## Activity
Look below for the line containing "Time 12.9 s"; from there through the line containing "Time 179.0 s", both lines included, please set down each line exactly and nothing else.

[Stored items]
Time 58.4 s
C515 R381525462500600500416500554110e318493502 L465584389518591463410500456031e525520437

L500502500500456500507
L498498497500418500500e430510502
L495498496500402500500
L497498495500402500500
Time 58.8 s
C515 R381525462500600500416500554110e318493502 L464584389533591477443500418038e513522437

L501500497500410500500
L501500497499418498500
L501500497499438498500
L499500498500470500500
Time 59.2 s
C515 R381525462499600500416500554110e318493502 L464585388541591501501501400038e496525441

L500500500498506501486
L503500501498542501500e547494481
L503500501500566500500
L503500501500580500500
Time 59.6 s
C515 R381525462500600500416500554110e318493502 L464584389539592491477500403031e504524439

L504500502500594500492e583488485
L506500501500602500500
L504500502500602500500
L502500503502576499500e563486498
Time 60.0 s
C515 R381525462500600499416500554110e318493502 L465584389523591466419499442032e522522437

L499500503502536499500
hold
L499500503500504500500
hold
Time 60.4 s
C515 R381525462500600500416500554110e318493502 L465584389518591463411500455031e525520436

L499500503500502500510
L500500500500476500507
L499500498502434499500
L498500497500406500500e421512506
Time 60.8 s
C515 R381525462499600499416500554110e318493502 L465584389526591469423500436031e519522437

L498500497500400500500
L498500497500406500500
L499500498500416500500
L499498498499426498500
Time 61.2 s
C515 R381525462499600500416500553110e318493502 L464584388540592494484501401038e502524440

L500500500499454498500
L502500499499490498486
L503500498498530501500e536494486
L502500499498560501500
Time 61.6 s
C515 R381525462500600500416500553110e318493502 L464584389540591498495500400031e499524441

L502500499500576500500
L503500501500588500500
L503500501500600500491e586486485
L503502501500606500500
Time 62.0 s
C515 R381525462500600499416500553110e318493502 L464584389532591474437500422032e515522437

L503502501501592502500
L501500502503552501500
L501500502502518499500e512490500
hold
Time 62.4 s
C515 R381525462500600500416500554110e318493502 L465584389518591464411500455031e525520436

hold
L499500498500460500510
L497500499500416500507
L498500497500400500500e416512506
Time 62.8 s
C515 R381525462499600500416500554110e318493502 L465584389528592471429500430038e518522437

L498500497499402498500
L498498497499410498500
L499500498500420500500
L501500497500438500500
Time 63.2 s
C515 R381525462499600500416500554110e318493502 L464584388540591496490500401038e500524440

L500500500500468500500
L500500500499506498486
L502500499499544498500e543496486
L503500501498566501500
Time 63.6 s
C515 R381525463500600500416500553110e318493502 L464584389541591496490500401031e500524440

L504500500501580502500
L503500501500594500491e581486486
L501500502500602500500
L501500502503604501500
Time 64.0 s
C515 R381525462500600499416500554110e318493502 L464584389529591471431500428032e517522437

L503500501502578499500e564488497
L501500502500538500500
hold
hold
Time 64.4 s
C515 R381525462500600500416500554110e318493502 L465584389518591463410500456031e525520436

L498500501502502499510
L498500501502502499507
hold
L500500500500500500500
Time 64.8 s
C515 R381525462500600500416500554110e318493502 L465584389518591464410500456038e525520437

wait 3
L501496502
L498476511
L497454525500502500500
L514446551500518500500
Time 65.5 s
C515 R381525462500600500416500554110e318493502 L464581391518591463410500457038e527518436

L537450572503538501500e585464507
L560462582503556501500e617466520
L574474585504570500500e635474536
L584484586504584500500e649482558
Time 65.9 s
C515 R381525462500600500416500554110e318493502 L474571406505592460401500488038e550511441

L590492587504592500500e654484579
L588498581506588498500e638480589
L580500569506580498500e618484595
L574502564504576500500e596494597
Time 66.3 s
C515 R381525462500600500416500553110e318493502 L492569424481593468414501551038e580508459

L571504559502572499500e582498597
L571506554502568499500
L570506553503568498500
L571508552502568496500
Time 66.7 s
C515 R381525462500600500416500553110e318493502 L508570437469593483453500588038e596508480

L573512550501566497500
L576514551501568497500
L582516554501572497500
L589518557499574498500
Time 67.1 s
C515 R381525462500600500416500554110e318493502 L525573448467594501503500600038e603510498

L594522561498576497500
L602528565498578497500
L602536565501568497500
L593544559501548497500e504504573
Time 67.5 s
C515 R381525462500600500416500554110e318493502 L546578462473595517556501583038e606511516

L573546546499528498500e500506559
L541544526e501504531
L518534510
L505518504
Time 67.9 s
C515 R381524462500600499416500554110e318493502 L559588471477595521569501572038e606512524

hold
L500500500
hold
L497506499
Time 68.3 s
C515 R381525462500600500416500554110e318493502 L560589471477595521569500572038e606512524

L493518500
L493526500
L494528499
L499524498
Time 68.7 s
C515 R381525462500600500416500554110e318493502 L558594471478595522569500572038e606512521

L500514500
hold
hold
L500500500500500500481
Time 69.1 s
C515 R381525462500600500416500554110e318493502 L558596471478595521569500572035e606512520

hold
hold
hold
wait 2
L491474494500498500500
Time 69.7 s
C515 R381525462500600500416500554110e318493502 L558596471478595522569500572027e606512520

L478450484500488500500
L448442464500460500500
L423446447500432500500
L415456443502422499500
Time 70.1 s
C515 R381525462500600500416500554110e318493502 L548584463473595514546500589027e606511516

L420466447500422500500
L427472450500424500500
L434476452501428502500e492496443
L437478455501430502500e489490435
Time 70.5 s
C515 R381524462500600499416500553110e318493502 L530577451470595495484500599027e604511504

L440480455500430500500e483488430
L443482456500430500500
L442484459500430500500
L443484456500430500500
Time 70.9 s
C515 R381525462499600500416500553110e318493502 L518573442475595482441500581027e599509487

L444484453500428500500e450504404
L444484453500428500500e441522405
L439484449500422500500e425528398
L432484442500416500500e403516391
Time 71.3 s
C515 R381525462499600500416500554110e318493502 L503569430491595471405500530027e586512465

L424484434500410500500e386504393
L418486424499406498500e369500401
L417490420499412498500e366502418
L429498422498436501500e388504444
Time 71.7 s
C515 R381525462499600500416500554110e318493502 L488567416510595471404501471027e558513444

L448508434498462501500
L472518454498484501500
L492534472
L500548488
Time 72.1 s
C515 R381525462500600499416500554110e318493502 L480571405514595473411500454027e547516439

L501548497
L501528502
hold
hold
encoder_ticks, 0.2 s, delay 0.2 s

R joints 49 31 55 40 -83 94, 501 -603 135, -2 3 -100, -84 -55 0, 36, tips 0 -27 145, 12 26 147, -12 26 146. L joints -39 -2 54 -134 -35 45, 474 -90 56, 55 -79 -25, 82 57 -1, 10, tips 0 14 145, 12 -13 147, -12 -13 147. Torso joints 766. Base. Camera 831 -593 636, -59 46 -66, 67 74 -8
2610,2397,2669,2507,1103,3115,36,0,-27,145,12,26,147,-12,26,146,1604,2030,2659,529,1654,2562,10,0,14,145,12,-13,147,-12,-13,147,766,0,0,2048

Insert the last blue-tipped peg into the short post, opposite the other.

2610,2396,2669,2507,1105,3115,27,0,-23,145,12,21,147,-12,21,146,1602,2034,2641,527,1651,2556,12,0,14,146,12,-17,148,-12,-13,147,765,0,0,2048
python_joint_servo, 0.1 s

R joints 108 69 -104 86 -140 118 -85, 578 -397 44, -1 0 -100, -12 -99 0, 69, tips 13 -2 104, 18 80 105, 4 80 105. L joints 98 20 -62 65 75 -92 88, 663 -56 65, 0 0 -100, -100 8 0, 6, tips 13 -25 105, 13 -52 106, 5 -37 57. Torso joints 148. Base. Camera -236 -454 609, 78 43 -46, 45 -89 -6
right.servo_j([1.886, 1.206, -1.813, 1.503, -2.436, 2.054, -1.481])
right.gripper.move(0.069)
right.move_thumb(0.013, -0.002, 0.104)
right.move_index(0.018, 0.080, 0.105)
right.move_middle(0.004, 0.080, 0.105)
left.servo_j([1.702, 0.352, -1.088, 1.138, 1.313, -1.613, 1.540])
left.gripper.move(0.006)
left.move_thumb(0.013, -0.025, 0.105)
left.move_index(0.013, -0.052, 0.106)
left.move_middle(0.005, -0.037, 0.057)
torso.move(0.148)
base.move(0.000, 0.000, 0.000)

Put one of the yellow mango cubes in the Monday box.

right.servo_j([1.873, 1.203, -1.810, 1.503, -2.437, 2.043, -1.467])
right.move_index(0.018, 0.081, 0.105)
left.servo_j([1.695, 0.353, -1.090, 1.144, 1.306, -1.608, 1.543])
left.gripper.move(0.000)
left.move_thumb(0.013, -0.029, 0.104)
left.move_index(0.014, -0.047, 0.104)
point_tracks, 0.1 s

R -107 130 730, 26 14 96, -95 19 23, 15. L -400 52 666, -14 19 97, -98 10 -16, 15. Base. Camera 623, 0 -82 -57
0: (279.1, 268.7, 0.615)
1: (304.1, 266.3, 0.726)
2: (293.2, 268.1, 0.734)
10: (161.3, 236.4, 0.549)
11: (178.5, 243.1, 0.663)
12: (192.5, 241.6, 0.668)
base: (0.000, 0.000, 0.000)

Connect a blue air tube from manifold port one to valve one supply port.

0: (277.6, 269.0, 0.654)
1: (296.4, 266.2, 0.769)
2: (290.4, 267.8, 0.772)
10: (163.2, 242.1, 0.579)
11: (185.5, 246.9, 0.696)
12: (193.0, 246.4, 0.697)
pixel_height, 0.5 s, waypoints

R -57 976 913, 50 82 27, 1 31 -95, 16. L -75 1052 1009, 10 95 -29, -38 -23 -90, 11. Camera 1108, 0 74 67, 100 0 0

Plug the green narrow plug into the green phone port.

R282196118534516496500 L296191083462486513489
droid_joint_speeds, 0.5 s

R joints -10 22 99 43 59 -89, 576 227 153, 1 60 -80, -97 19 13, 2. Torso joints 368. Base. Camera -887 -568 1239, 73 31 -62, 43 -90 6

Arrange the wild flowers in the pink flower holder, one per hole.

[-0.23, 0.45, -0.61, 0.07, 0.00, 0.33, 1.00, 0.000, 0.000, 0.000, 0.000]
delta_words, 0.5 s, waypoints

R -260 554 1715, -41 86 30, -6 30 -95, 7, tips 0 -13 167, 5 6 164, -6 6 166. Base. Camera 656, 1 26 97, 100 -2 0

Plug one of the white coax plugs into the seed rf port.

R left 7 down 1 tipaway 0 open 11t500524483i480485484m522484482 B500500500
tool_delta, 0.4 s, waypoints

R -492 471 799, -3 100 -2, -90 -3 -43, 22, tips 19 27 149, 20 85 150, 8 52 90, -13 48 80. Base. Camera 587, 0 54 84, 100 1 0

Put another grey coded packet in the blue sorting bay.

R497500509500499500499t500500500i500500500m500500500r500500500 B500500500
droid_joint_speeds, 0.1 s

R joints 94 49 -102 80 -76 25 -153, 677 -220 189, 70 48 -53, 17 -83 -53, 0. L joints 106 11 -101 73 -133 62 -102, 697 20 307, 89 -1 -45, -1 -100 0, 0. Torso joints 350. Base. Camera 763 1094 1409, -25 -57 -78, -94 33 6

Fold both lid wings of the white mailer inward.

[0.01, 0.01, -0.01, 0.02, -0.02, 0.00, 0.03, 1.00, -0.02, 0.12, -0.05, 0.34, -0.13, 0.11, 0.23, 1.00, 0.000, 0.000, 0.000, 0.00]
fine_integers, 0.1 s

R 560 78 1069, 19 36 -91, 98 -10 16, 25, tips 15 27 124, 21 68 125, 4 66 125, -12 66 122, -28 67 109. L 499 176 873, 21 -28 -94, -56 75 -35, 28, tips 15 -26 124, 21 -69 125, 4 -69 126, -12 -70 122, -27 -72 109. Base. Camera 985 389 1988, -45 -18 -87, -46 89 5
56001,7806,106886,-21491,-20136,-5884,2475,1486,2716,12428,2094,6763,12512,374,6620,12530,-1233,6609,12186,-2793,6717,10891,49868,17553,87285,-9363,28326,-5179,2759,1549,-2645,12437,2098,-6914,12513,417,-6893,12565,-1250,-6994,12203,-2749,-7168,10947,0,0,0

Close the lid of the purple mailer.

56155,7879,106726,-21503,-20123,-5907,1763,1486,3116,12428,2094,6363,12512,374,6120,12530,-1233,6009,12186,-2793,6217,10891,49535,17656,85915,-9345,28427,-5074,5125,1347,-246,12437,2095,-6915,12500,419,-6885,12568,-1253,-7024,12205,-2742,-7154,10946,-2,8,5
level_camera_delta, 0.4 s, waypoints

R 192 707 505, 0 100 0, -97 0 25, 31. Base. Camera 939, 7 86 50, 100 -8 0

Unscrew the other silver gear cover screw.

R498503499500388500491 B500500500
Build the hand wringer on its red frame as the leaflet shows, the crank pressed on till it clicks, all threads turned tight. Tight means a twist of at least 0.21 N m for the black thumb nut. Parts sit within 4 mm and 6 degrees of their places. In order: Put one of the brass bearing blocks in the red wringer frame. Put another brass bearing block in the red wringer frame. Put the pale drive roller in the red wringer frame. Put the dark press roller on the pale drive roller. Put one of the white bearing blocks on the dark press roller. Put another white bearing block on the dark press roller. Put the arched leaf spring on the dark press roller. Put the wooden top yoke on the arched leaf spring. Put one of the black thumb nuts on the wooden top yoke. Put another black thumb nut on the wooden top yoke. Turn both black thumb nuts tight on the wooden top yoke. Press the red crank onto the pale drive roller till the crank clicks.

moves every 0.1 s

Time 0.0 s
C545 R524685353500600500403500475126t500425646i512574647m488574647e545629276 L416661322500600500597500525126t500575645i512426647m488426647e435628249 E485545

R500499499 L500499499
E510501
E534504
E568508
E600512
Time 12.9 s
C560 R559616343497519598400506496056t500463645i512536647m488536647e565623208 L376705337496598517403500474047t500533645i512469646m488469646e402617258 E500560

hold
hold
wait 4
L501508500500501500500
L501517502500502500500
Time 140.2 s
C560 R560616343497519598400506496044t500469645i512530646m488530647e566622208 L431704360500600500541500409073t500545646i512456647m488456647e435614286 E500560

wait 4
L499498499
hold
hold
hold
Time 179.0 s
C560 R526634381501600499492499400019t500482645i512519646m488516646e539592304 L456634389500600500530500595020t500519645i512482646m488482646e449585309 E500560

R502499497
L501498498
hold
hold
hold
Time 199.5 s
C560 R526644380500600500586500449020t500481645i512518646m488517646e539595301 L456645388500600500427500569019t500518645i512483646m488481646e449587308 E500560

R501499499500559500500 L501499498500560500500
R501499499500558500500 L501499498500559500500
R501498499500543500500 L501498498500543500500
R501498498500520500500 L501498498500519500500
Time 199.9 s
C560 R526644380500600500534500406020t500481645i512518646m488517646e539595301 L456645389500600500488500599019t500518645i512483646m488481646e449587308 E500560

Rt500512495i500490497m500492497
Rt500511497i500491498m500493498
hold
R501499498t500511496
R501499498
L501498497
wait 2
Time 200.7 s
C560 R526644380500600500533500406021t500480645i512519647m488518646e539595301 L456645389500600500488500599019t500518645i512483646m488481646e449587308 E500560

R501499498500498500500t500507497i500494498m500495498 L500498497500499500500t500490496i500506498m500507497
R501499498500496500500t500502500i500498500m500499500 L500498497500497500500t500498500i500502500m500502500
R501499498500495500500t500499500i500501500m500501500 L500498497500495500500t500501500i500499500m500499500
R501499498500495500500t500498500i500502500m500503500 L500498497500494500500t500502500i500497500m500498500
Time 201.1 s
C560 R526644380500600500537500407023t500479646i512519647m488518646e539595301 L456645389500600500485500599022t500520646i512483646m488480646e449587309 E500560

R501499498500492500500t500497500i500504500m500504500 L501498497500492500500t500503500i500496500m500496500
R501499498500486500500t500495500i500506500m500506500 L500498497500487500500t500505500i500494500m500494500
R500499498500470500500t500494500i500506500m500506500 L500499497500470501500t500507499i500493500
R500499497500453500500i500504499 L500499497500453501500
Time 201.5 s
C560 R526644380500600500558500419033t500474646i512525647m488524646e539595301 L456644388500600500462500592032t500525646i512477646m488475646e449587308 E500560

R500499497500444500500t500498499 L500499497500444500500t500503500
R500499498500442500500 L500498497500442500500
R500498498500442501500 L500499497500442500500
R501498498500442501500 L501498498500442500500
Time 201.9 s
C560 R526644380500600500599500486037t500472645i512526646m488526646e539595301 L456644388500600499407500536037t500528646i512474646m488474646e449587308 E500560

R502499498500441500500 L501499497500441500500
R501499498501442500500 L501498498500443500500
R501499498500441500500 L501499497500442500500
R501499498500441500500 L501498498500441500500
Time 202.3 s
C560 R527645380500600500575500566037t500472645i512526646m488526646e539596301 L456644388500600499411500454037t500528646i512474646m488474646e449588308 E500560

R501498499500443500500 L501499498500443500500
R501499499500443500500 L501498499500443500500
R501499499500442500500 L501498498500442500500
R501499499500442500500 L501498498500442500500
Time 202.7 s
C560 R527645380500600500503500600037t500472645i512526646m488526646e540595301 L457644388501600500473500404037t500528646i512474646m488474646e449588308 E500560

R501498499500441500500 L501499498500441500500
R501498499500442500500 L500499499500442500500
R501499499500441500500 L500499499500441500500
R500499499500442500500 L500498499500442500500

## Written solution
Time 12.9 s
C560 R559616343497519598400506496056t500463645i512536647m488536647e565623208 L376705337496598517403500474047t500533645i512469646m488469646e402617258 E500560

hold
hold
wait 4
L501508500500501500500
L501517502500502500500
Time 140.2 s
C560 R560616343497519598400506496044t500469645i512530646m488530647e566622208 L431704360500600500541500409073t500545646i512456647m488456647e435614286 E500560

wait 4
L499498499
hold
hold
hold
Time 179.0 s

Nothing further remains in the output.